Kevin Timmerman of Steel Capital Management in Dubuque, Iowa, was one of about 10 advisors who participated in an online tour of the program led by Ballenger. Timmerman was enthusiastic.

“I like it because it keeps my clients out of the bank and the banks have become a competitor to me now,” says Timmerman. He says that at a time when the stock market is struggling, showing clients that his firms helps with other elements of their financial lives adds tangible value to his relationships.

Timmerman also says that the mortgage deal through IndyMac looks good for clients. The program charges no origination fee on a mortgage, which is normally a fee of from 0.5% to 1%. “Because IndyMac doesn’t have a loan officer on these transactions,” says Ballenger, “they don’t have to charge an origination fee and mark up the loan as much. They have no brick-and-mortar retail branch because the financial advisor is distributing the loan.”

But there are a couple of sore points. Chris Cooper, an advisor in Toledo, Ohio, says IndyMac and Kendall, Todd should be paying to appear on his site. “Since we don’t receive a commission on the sale of a mortgage, then all they really are looking for is advertising space as they would if they were distributing their service through a portal site or search engine,” says Cooper.

Cooper and a couple of other advisors were also hesitant because signing up for this program means IndyMac is the sole bank lender. “It doesn’t shop the market,” says Cooper.

Ballenger has answers for both of these objections. First, he is explicit in not paying commissions to financial advisors because that would require a license to be a lender. “The advisor has no license to lend. All he or she is doing is examining the mortgager possibilities and perhaps helping the client complete the application,” says Ballenger.

He says that IndyMac has a vast array of loans for a client to choose from, so it covers the market in terms of the different types of loans. As far as getting the best rate and lowest cost loan after all expenses have been added, IndyMac offers a guarantee. IndyMac says that if its loan is not $300 better than any other loan, IndyMac will cut a check for $300 to your client. An advisor client can go through the IndyMac application process, see what rate they would get and lock in their IndyMac deal. Then, the client can do comparison shopping. So you can get your loan commitment and have your loan approved and still back out of the deal at no cost–and you can then exercise the $300 best-deal guarantee.

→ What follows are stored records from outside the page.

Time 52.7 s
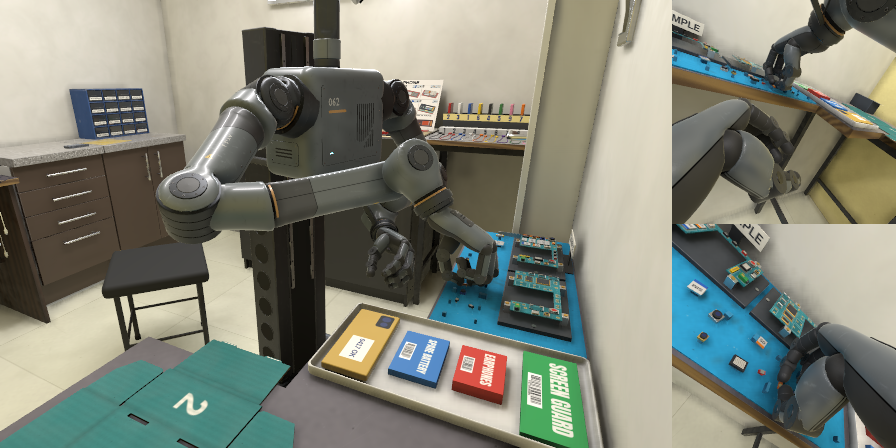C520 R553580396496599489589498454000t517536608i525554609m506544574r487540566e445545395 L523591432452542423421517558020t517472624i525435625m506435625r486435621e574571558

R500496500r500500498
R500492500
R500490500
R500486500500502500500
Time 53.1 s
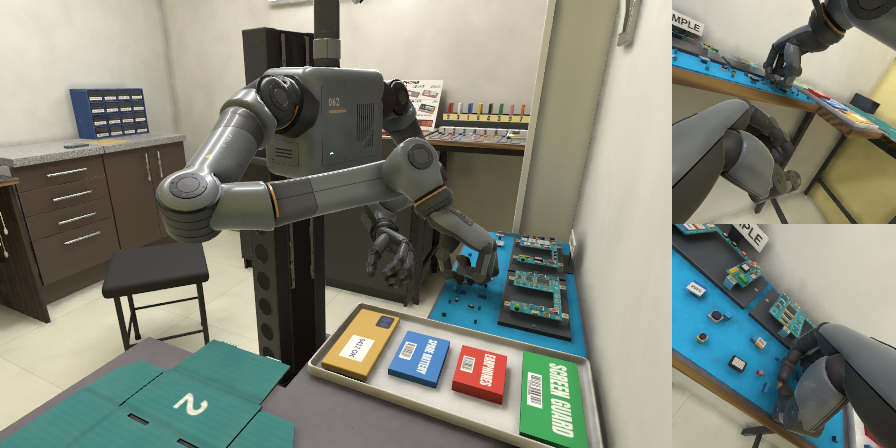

Ballenger says IndyMac rates should beat banks because lending officers and mortgage brokers mark up loans to get paid extra. “A mortgage lender makes money on the up-front origination fee and by upselling the rate,” he says. Upselling is selling a loan at above the rate that the bank hopes to make the deal at. Every one-eighth of a point above the rate for the week earns a commission for a mortgage broker of about a quarter or a half of a point.

Ballenger says broker/dealers are beginning to approve the use of Kendall, Todd’s offering on rep sites. Since NASD regulation is triggered when a rep receives a fee, the no-fee arrangement should not trigger issues of “selling away” and should technically not fall into the NASDR description of an “outside business activity.”

You may be small and independent, but the market is bringing you tools to fight back. My bet is we’ll see more services like this soon, and that the Web will continue to help you fight the giants.